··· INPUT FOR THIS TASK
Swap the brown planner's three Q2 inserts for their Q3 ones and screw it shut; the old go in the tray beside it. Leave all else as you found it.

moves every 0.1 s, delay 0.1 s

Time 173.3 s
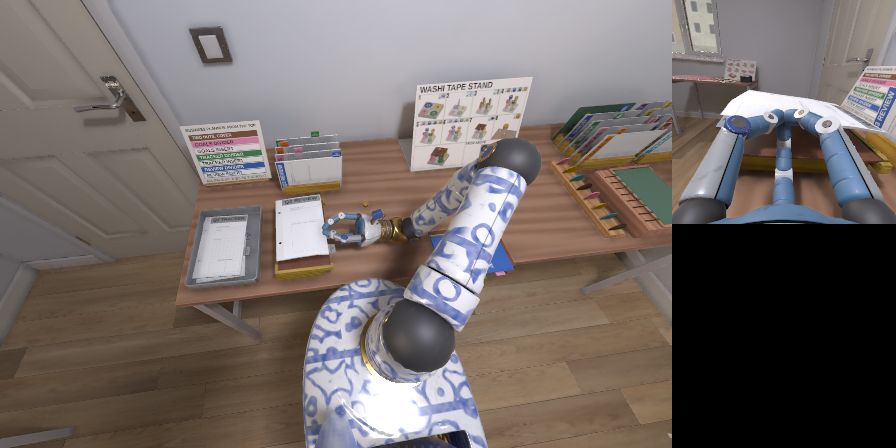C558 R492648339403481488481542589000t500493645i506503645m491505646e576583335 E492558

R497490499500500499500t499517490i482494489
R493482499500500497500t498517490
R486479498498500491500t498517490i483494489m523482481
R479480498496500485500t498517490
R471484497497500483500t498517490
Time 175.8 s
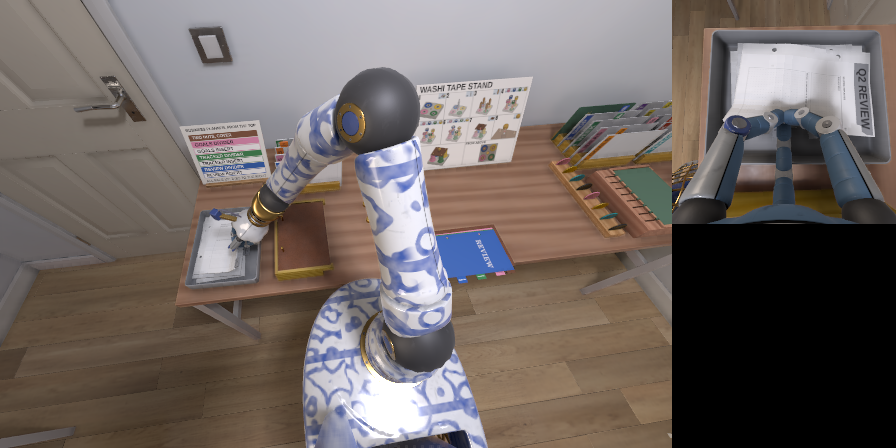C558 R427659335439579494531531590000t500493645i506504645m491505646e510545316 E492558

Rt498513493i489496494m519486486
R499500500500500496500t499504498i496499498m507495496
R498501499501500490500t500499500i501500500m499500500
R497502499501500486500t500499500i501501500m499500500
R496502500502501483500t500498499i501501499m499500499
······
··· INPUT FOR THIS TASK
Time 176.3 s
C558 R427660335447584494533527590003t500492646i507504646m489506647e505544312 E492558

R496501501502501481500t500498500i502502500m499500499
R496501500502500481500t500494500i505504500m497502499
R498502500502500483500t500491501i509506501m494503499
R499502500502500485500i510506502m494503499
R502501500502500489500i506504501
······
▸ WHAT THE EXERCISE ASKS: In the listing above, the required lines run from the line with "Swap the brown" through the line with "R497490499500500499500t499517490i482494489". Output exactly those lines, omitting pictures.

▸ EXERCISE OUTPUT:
Swap the brown planner's three Q2 inserts for their Q3 ones and screw it shut; the old go in the tray beside it. Leave all else as you found it.

moves every 0.1 s, delay 0.1 s

Time 173.3 s
C558 R492648339403481488481542589000t500493645i506503645m491505646e576583335 E492558

R497490499500500499500t499517490i482494489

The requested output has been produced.